A. Référence de la décision
- Cour de cassation,
- Ordonnance du 22 Novembre 1989
- Numéro d’inscription au répertoire général : 85-43.899
B. Parties
- Appellant : Société SOGESTRAN
- Intimé : Monsieur Jean-Claude René X…
C. Contexte et objet de la décision
- Litige relatif à un licenciement pour faute grave d’un salarié, capitaine d’auto-moteur au sein de la société SOGESTRAN.

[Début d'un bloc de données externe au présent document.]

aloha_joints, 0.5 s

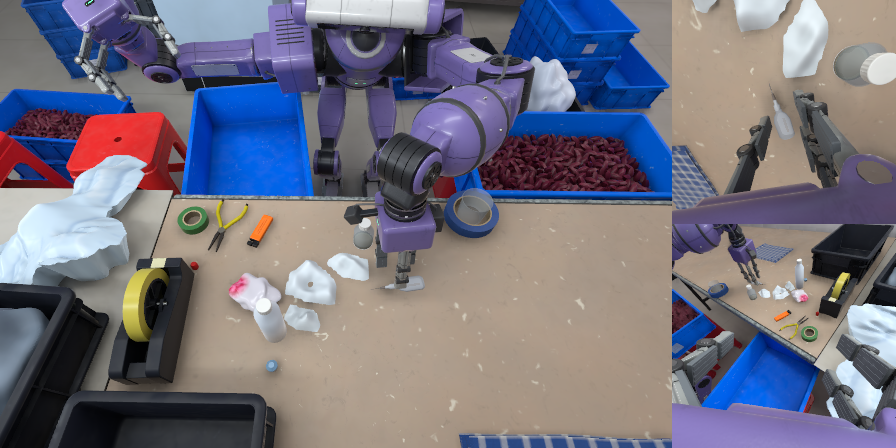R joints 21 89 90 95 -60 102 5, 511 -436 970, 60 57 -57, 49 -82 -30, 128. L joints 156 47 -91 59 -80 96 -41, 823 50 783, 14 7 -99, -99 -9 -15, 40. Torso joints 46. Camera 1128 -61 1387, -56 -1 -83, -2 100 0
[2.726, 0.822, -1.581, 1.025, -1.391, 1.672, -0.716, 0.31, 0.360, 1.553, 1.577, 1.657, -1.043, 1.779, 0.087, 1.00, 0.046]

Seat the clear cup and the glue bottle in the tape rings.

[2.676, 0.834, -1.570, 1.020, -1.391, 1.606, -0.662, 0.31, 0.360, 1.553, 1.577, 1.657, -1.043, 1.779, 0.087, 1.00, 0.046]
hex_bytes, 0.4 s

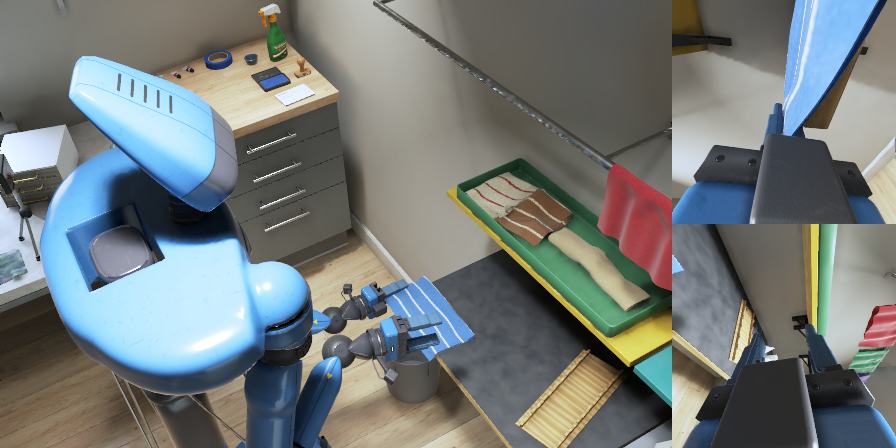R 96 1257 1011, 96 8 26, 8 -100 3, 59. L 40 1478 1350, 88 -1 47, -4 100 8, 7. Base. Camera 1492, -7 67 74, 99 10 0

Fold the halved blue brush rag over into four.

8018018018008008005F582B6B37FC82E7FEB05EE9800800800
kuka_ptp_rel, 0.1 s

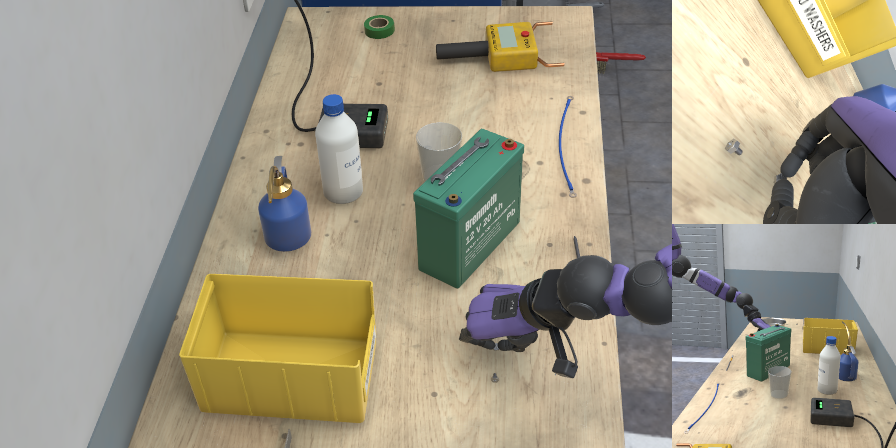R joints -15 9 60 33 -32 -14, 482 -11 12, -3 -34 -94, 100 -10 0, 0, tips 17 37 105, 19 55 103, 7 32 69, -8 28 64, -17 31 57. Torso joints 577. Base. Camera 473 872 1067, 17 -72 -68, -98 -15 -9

- Le salarié a été licencié après un incident de largage des amarres alors que le bras de chargement était encore connecté, causant une avarie.
- La cour d’appel a d’abord condamné la société à verser des dommages-intérêts pour licenciement sans cause réelle et sérieuse.
D. Moyens des parties
- La société SOGESTRAN fait valoir que la responsabilité du salarié est engagée en raison de sa position de responsable et du préjudice subi par l’employeur.
- Elle conteste la décision des juges du fond, arguant qu’ils ont ignoré la faute commise par le salarié et qu’ils ont mal appliqué les dispositions du Code du travail.
E. Réponse de la Cour
- La Cour de cassation rejette le pourvoi.
- Elle souligne que la cour d’appel a constaté qu’avant l’incident, le salarié n’avait eu que des avis favorables et que la faute était partagée avec d’autres responsables.
- La décision de la cour d’appel est considérée comme motivée et conforme aux exigences légales du Code du travail.
F. Conclusion
- Le pourvoi de la société SOGESTRAN est rejeté, confirmant ainsi la décision de la cour d’appel.
- La condamnation à verser des dommages-intérêts pour licenciement sans cause réelle et sérieuse est maintenue.